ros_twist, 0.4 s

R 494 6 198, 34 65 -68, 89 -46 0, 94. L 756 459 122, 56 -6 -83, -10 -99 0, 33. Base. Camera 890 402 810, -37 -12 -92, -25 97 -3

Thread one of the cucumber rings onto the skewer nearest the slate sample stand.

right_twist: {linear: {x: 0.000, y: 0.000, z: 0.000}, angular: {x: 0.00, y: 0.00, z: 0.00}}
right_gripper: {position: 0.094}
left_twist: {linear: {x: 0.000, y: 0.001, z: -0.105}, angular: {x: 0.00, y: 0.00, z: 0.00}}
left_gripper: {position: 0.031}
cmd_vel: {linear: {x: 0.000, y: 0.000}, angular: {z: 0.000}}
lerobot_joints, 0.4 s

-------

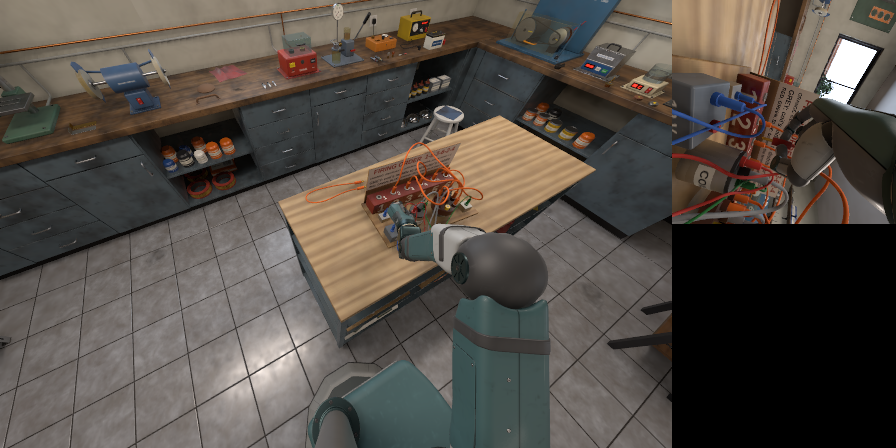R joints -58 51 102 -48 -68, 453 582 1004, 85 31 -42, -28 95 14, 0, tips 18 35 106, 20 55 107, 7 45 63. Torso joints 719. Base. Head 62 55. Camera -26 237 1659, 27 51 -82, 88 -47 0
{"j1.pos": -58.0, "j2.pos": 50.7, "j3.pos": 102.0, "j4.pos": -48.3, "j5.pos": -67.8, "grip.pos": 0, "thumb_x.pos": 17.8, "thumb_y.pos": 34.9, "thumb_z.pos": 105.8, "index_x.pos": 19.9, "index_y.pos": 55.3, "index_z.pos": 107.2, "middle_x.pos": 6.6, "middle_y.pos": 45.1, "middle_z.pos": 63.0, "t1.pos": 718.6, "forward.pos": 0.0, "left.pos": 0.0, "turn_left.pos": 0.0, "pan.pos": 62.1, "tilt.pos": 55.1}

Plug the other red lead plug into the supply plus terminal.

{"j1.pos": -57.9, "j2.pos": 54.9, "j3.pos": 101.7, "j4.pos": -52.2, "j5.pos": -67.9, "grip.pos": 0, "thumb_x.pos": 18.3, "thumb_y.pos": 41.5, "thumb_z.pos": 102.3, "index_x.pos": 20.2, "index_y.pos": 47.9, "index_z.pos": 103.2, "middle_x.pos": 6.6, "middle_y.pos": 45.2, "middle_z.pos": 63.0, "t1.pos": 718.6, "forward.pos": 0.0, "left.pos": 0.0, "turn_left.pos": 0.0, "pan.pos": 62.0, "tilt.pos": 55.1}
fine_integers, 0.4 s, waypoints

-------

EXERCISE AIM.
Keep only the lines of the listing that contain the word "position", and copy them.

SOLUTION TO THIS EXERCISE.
right_gripper: {position: 0.094}
left_gripper: {position: 0.031}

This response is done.